Trump slows the bleeding but remains in crisis
ST. LOUIS — Donald Trump may have stopped the hemorrhaging on Sunday night. The question, senior Republicans say, is whether he was able to reset a campaign he appears to be on his way to losing in decisive fashion.
Most doubt he did.
The Republican presidential nominee took the stage here in St. Louis following the most disastrous weekend of his campaign – one in which he faced mass GOP desertions after tapes surfaced in which he could be heard bragging about sexual assault. While Trump avoided getting bogged down, and perhaps damaging himself further, in a back-and-forth over the tape, he showed less contrition than many Republicans hoped he would. And it’s not apparent he did anything to regain the support the bombshell 2005 tape may have cost him.
“It’s going to take him the full length of the rest of the campaign to make up the ground lost over the weekend,” said Austin Barbour, a veteran political operative based in Mississippi. “It’s not something you do in one debate, it’s not something you do in one week. If—and it’s a huge if—he’s able to regain the voters he either lost who were for him, or undecideds who had been considering him—if he’s able to do that, it’s going to take the full 30 days left. And that’s still a big if.”
Others were more brutal in their assessments. “Trump, for the first time, decently prosecuted the case against Hillary Clinton,” said one Republican state chair. “But it won’t matter—the story of the debate was written before it began. Trump likely slowed the bleeding but his campaign seems mortally wounded.” Added one knowledgeable Republican National Committee source, “He probably just saved himself from immediately losing RNC support but it will be a day-to-day decision from now until Election Day. I also think the race is over regardless.”

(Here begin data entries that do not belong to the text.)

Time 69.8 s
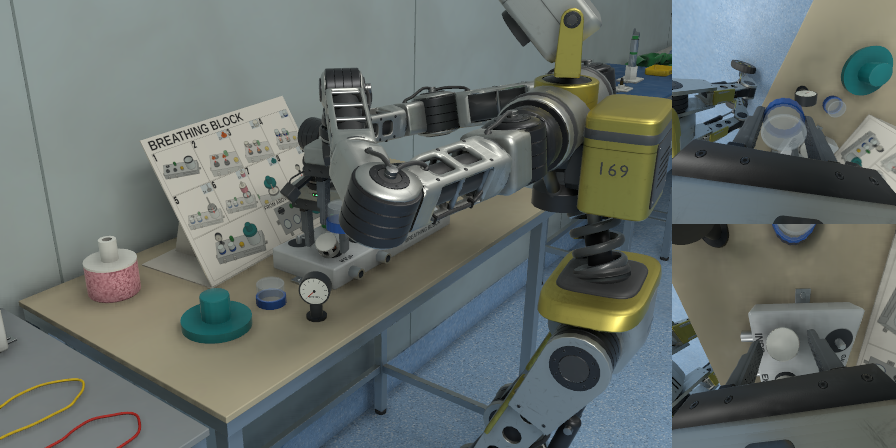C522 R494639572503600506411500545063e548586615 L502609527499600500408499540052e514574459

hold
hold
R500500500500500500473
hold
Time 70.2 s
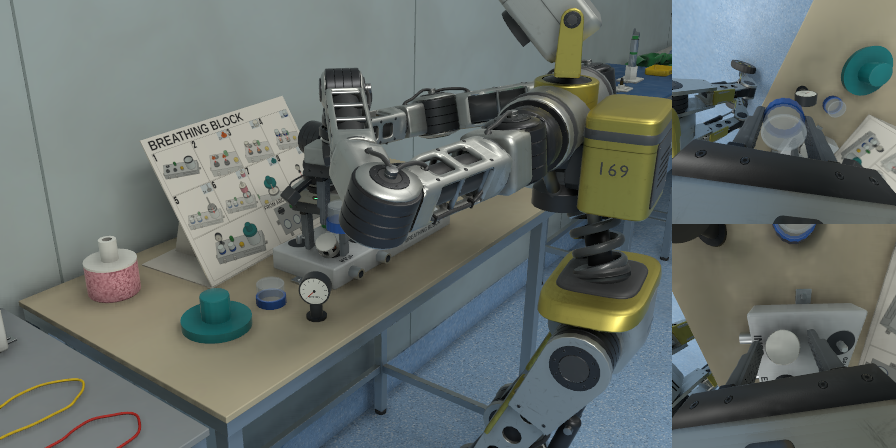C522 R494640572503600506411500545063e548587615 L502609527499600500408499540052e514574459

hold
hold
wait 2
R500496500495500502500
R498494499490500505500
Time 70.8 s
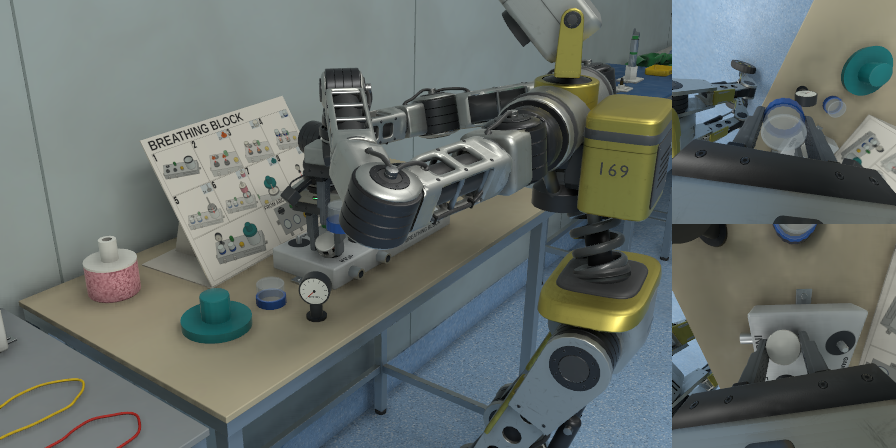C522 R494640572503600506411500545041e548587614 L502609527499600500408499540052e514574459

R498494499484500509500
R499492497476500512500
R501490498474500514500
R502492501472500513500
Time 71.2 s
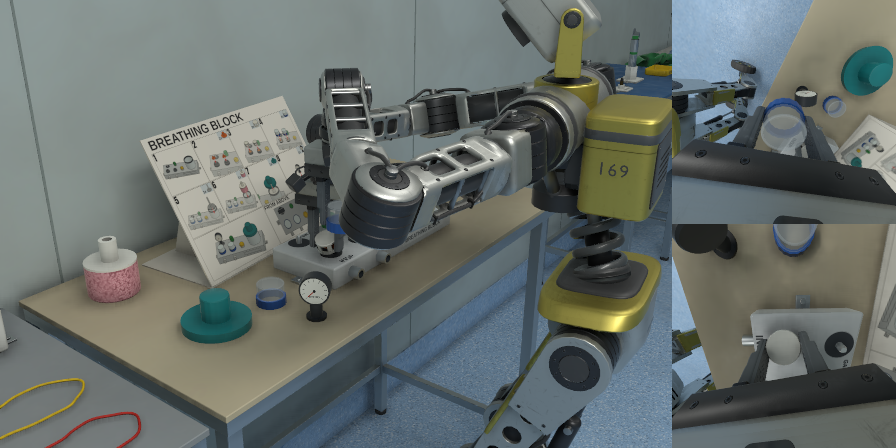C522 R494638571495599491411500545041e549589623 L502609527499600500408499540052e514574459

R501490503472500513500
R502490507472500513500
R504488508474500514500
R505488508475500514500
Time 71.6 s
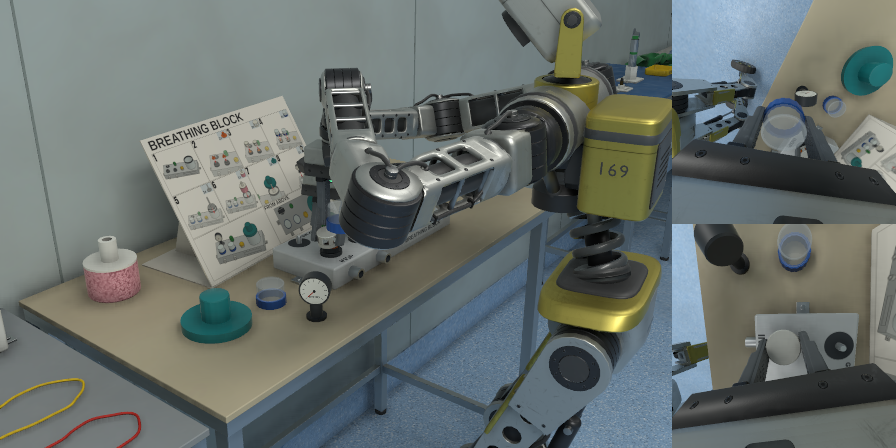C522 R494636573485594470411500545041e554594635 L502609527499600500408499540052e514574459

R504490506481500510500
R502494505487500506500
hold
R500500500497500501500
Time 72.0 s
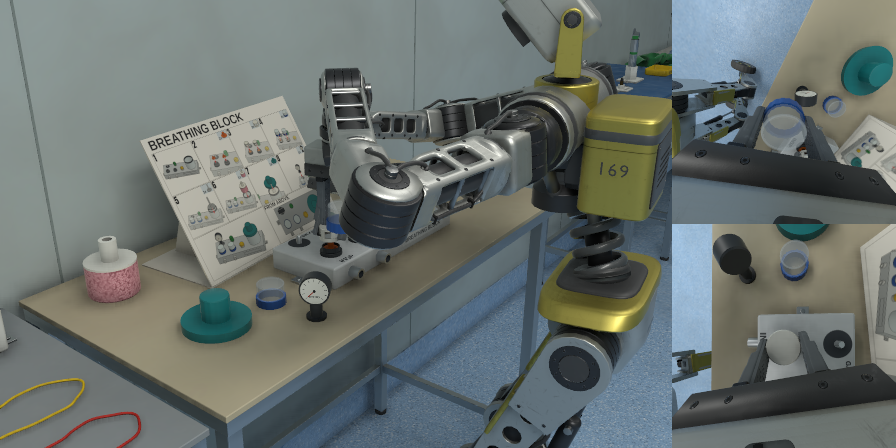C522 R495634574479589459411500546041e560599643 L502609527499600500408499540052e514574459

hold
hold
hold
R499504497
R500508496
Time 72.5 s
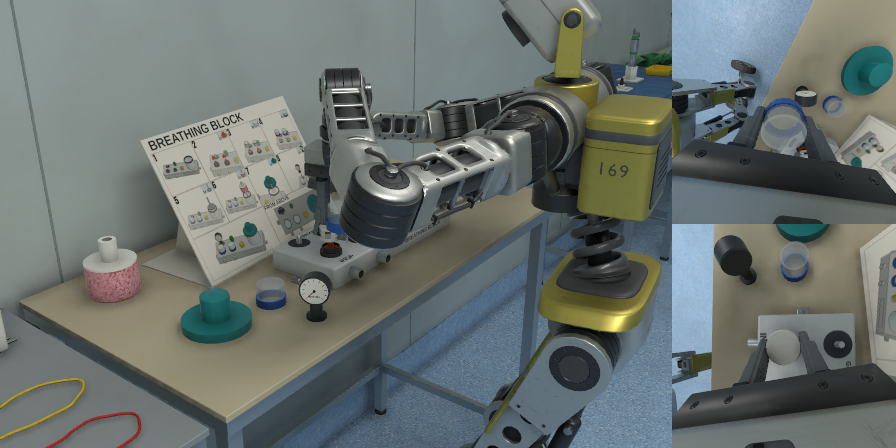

After a catastrophic first debate, many Republicans said they were heartened that Trump succeeded in seizing the offensive at numerous points on Sunday night. And, with his relentless attacks on Clinton’s character, he accomplished a central objective: exercising his base of conservative supporters, some of whom have become demoralized.
“Tonight he took the fight to her, she did not block the blows,” said Steve Munisteri, a former Texas Republican Party chair. “You never know till you see the polls, but this completely changes the dialogue, it reassures the Republican base voters.”
Watching particularly closely were party leaders in swing states – where Trump had been competitive until the Hofstra debate. Since then, Republicans have watched in horror as Trump’s poll numbers have plummeted.
“I think he did reassure the party. He apologized, he clarified, and he drove home the point that Mrs. Clinton is dishonest, her policies are unsuccessful and she can't be trusted to tell the truth,” said Robin Hayes, the chairman of the Republican Party of North Carolina, where surveys have shown Clinton opening up a lead.
Within Trump’s campaign there was a widespread sense of relief. A bad performance, some of them conceded ahead of the Sunday showdown, could have effectively ended the campaign.
“He stood toe to toe with Hillary and was more powerful in his arguments than she was,” said former House Speaker Newt Gingrich, who has advised Trump informally. “The fear of a meltdown should now be gone.”
Still unclear is whether the Republican National Committee, which has been leading Trump’s get-out-the-vote efforts, decides to redirect resources to crucial down-ballot races. Many Republicans are convinced the presidential race is unwinnable and the committee is better suited focusing on preserving the party’s congressional majorities. This weekend, the committee directed some of the vendors working on the “Victory” program devoted to electing Trump to temporarily halt their production of pro-Trump mail until further instruction. Those working on the program say the committee is reassessing whether to alter its messaging in the wake of the potentially catastrophic revelations.
Shortly after the debate ended, RNC Chairman Reince Priebus sent an email to committee members inviting them to a Monday evening conference call. The call, which is slated to last 30 minutes, has no set agenda. House Republicans – many of whom have grown uneasy about their prospects of maintaining their majority as Trump’s poll numbers have cratered – are slated to have a conference call of their own on Monday to discuss the race.
Republicans said Trump’s performance would halt the stream of defections which began late Friday after the release of the tape and continued into the weekend, with a number of the party’s congressional leaders withdrawing their endorsements of the nominee and some of them calling for his withdrawal from the race.
But they expressed skepticism that many congressional Republicans would voice loud support for Trump. Many Republicans are deeply worried about more damaging information emerging about Trump’s past. Others are likely to be uncomfortable with his scorching attacks on Clinton – particularly his decision to highlight her husband’s past infidelities and his declaration that she should be jailed. While both lines of assault are certain to stimulate the conservative base, they risk alienating moderate voters who could determine the outcome of House and Senate races.
And for many of those running down-ballot, there is skepticism about whether Trump can win – and, hence, whether it’s worth hitching to his wagon.
“I think the toothpaste is already out of the tube,” said Robert Blizzard, a GOP pollster who is working on a number of downballot races.